If tonight was anything like her last sexcapade with Spike, the afghan would be pretty damn shocked. As Buffy herself had been. Her night with Angel had been pretty touchy-feely; not what Buffy would call exactly kinky. And it was a sure thing that Riley had never done any of that stuff.
Congratulations, Buffy Summers, she thought to herself. Somewhere along the line, you’ve acquired a sexual imagination. And then Spike put his hand between her legs, and she didn’t think any more after that.
He felt so good, like the cool side of the pillow in the middle of a bad dream. One muscled arm was under her neck; his leg was thrown over one of hers, and he was studying her with a thoughtful little half-frown as he touched her, as if he’d never seen a woman quite like her before. His long artist’s fingers were slow and sure and felt as if he’d just dipped them in cool water. Against them, she could feel her own heat lapping and building and sucking at itself. A big part of her wanted to grab him and take him and get the waiting over with. Another big part of her liked the wait.
He kept touching her, his fingers like salve soothing away a burn that keeps coming back stronger. His lips were traveling over her forehead, her cheeks, her eyelids. He bent his head and licked the perspiration from her neck. “God, you’re burning up,” he muttered. “I can feel you – there’s a furnace beneath your skin. How can you live with so much heat?”
“Please,” she gasped, because it was too much – the burn between her thighs, the soft sexy words, the all-too-experienced nibbling just beneath her ear. “Just do it, okay?”

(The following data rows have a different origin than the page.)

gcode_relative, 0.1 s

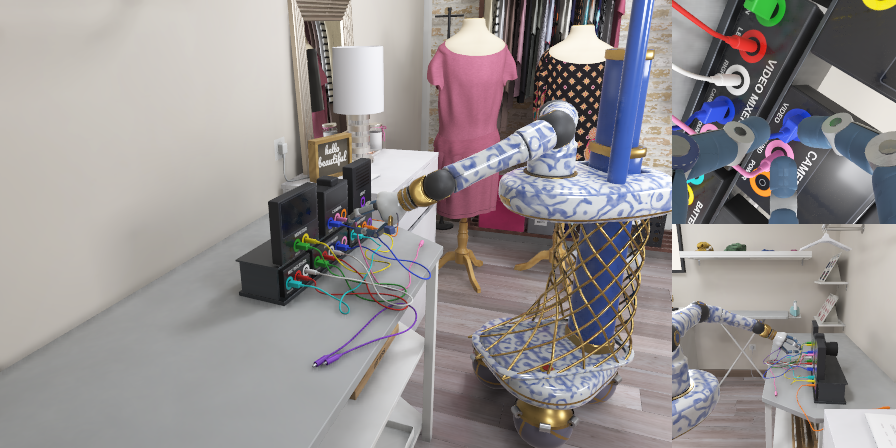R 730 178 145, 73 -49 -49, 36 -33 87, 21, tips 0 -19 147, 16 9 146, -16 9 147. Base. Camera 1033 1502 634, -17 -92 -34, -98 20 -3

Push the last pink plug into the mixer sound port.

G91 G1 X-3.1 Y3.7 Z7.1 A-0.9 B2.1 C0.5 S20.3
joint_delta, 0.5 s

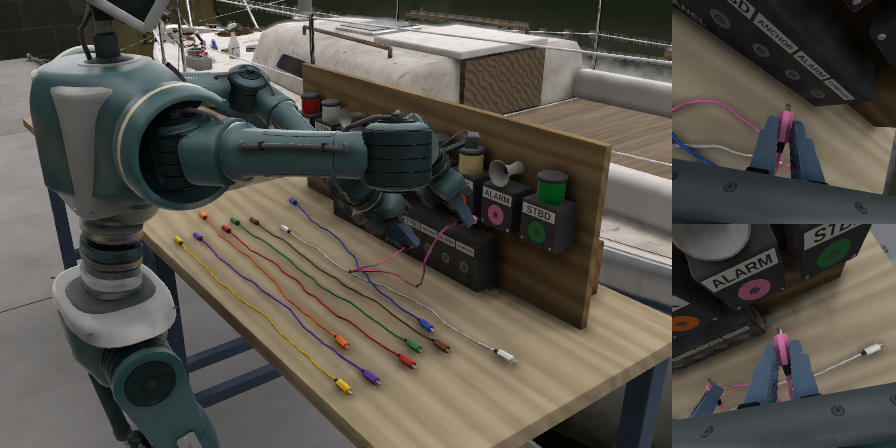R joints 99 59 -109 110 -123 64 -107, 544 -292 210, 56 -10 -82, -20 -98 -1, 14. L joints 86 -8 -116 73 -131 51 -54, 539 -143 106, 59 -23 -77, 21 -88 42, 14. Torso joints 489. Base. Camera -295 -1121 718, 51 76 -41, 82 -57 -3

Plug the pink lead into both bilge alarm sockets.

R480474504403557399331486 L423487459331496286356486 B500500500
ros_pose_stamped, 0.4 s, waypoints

He laughed against her skin. “Patience, Slayer,” he said, and slid two fingers inside her. “We never stopped for breath the other night. I want to take my time now.”

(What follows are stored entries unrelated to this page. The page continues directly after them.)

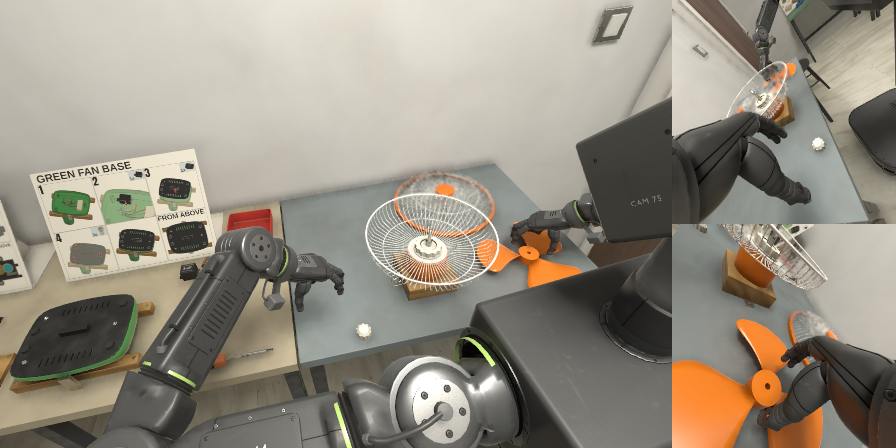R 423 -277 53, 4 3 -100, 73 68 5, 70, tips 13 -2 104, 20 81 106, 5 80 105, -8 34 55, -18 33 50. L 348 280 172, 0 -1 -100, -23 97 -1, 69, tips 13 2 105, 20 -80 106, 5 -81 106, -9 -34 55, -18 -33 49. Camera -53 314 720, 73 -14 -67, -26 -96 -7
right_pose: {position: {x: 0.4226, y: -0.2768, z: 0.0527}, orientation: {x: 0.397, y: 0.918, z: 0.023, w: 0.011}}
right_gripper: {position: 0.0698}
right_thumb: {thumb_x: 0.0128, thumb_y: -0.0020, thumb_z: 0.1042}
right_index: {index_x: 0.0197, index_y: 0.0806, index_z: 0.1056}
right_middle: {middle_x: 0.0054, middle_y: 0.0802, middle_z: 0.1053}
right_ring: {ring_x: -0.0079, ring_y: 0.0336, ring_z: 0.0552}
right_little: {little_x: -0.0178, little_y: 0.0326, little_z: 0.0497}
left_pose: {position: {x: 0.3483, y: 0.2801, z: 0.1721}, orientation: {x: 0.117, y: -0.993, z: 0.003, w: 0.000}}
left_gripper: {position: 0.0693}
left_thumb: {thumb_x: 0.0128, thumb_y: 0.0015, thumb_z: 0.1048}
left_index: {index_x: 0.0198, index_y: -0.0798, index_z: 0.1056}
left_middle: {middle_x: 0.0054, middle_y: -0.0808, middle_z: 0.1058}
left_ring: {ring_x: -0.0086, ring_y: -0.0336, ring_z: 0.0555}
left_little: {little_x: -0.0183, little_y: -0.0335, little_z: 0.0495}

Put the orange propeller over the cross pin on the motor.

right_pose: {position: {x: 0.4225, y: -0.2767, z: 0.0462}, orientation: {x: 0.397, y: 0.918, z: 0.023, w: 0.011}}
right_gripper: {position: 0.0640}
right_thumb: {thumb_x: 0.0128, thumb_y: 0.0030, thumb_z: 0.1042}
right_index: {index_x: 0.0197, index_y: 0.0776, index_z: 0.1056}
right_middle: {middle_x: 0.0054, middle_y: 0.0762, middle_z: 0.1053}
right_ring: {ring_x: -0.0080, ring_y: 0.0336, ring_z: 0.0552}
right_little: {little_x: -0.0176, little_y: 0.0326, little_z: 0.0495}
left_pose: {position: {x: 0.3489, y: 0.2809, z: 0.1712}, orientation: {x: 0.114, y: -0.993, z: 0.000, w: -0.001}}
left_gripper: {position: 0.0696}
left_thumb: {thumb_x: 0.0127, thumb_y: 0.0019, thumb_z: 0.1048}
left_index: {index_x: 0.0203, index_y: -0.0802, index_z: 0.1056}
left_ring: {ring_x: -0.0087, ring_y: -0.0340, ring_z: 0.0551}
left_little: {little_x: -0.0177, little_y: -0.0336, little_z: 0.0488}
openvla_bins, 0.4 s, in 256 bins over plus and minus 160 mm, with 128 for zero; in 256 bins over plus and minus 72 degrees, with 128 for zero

“What are you talking about?” she snapped irritably, arching into his hand. “You don’t breathe, you idiot. And are you forgetting that it took all night?”
“More than one road to Rome, princess,” he said, and drove another finger into her. “Why start the trip all over again, when you can just keep driving instead?”

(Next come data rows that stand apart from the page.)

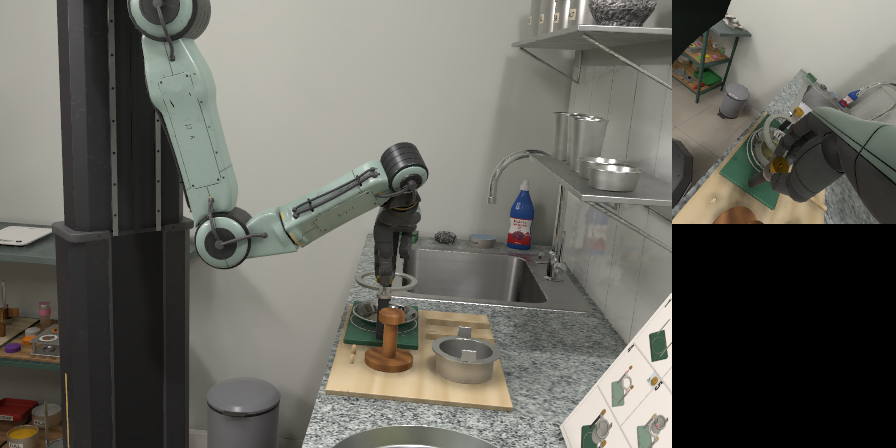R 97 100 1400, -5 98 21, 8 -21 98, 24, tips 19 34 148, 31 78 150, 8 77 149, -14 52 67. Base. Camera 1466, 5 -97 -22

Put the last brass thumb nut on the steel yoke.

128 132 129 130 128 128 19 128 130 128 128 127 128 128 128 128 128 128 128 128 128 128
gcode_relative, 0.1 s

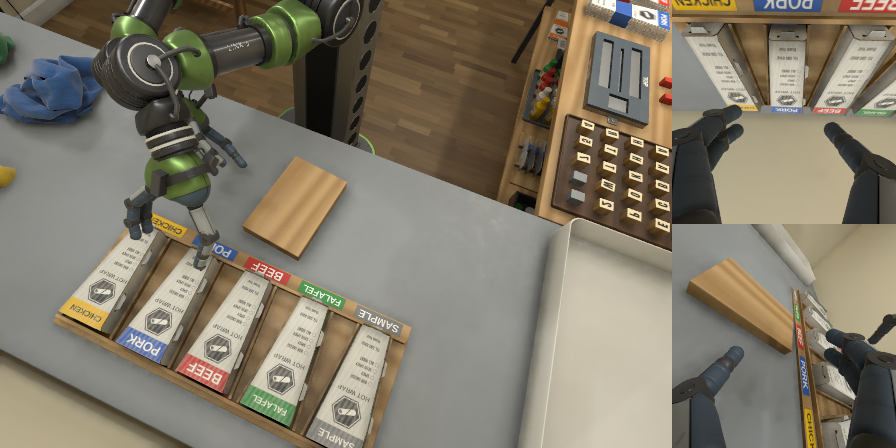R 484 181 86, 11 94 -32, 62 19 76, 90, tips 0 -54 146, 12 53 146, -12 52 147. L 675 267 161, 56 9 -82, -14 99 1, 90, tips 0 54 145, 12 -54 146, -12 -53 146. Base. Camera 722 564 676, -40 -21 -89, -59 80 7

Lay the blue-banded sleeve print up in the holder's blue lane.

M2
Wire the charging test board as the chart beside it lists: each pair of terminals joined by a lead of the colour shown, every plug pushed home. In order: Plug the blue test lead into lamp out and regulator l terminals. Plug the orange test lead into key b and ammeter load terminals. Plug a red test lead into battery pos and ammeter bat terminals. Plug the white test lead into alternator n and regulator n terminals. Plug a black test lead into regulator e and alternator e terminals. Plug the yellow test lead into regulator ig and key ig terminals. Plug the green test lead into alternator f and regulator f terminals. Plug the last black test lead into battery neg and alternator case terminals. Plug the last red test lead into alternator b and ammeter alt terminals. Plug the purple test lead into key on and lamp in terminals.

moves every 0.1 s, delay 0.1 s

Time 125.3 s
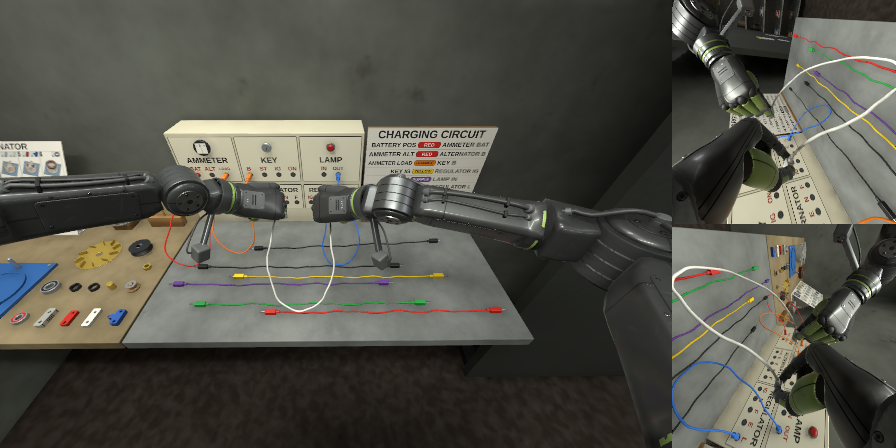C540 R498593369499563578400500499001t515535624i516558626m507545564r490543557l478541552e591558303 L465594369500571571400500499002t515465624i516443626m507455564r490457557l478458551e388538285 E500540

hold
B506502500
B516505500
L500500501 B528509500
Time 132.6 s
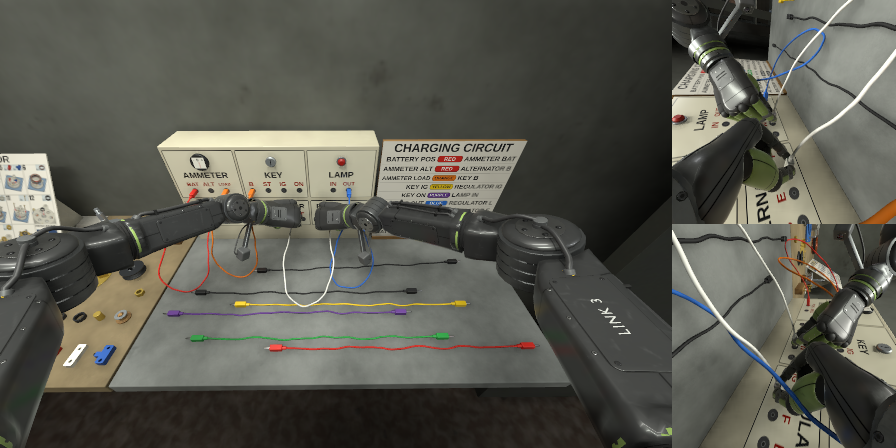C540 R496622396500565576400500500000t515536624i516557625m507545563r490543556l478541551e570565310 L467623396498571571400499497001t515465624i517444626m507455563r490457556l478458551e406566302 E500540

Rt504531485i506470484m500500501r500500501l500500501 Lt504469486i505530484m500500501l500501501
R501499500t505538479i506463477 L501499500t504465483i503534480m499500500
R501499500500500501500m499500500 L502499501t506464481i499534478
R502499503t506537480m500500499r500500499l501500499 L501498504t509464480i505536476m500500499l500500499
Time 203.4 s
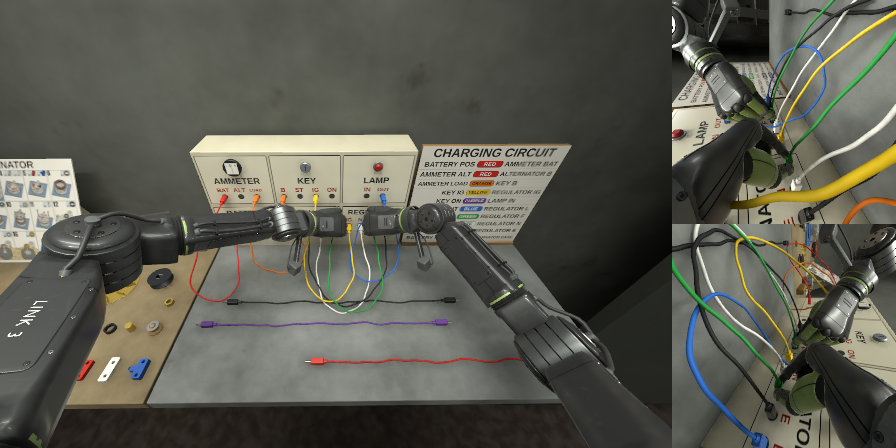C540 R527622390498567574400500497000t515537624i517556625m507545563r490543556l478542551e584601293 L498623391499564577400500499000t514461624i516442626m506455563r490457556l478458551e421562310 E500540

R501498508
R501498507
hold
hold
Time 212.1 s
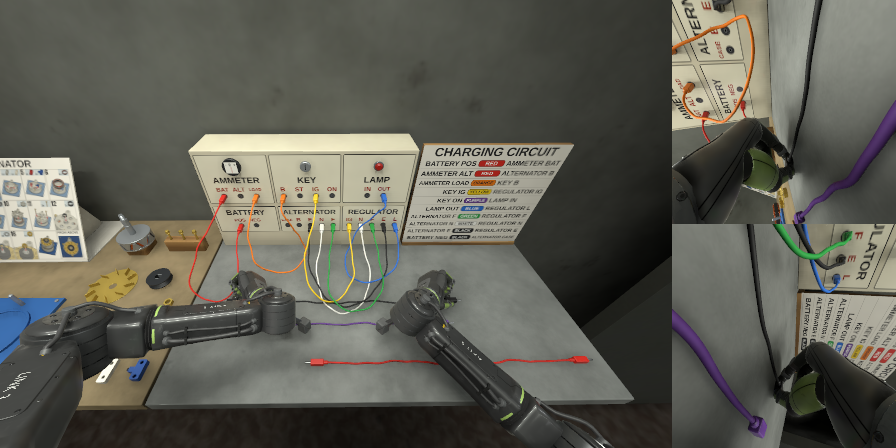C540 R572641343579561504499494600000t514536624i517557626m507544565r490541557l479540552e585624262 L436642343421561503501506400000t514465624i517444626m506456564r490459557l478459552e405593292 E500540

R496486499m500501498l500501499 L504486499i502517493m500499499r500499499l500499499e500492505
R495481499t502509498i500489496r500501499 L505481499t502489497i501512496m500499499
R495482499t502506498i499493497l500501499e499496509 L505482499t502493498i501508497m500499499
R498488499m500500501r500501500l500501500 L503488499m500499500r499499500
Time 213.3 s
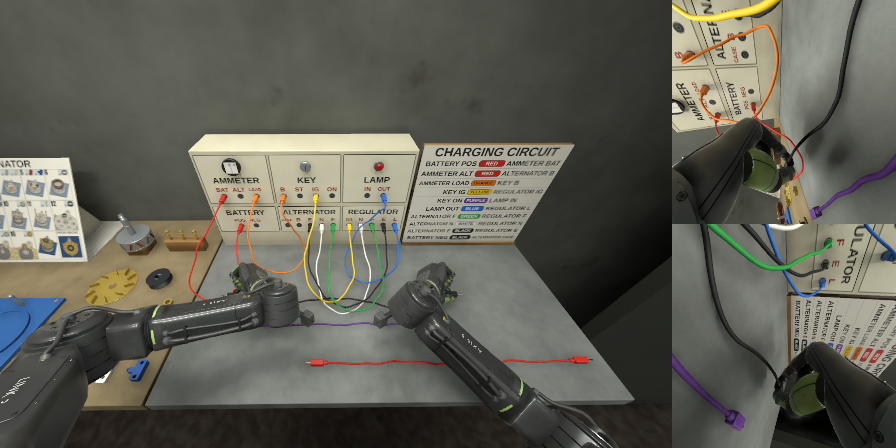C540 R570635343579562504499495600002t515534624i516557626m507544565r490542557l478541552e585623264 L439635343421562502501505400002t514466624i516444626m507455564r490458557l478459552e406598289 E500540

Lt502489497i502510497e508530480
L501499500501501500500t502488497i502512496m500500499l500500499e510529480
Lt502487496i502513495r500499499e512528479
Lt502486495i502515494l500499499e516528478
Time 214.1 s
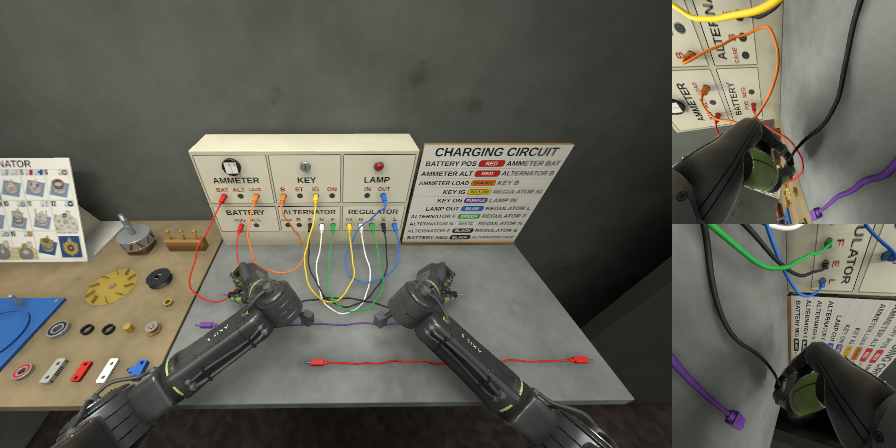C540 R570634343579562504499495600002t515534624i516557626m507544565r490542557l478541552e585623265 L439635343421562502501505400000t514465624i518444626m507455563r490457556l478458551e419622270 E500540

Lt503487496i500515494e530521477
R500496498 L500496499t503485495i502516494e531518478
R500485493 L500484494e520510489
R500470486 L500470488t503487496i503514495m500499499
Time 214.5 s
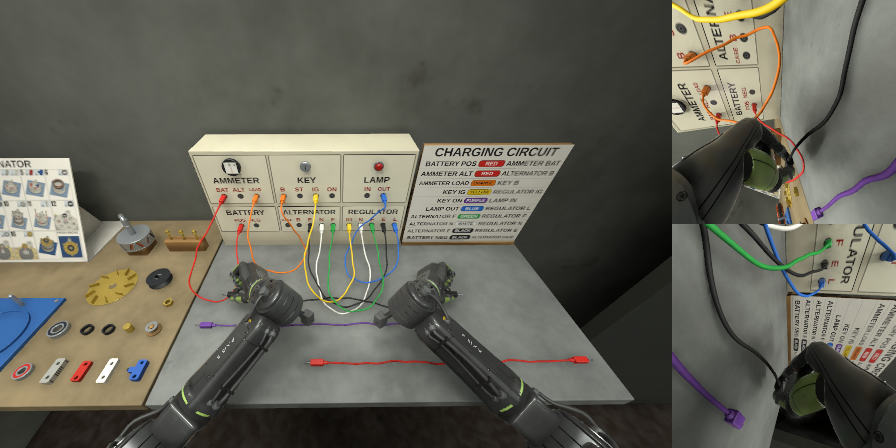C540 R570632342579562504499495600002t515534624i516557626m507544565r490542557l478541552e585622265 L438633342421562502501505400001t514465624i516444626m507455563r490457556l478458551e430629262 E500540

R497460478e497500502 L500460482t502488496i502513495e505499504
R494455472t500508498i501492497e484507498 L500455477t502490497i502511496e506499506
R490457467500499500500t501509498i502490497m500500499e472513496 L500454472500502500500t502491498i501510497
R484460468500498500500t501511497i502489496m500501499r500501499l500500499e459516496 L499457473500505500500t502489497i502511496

She snarled at him, but her heart wasn’t in it. She was almost there, almost to the top of the hill, and if he kept doing that … thing … with his thumb …
“Oh, God,” she said, and took the jump with her eyes open, staring straight into his. “Oh, Jesus, Spike.”
“Keep going,” he urged her, and before she could blink he’d dragged her up the hard muscled length of him and slid her effortlessly onto his lap, replacing his fingers with his cock before she’d registered the loss. His hands clamped around her hips, lifting and settling her until she took up the rhythm herself. “There you go. Oh, bloody hell.”
It’s not size with a vampire, she thought fuzzily, still in free fall and only dimly aware of his hands on her breasts. It’s … endurance. Oh, Christ.
“There you go,” he was murmuring. “There you go, Buffy, there you go. You’re going to cut me in half, you’re so bloody tight. Oh, fuck. Fuckin’ A.”
“Kiss me,” she gasped. “Kiss me again. Please?” And then she was underneath him, and everybody stopped talking in favor of the Big Body Slam, the brutal strain and yearn and grind of raw elemental sex that didn’t change the fact that his lips on hers were unbearably tender.
Eventually, he shifted his weight to one side, for which she was grateful – even if he didn’t need to breathe, she did. Buffy reached down and flipped Grandma’s afghan over the two of them, and they lay companionably for a few minutes, listening to the light rain that had started sometime in the middle of their own personal storm. Finally, Spike broke the silence.
“Willow’s in the house,” he said. “Might be hard to explain in the morning. Do you want me to leave?”
Silence hung heavy in the room. Buffy felt him shift, as if he were about to get up. Oh, for God’s sake, Buffy, have some balls about this, she thought, suddenly irritable with herself, and grabbed his arm.
“No, of course not,” she said, and kept hanging on even though it was hard to meet his eyes. “Stay. Please. I want you to.”
“Right, then,” he said, and swept her back against him. In seconds, she was dreaming.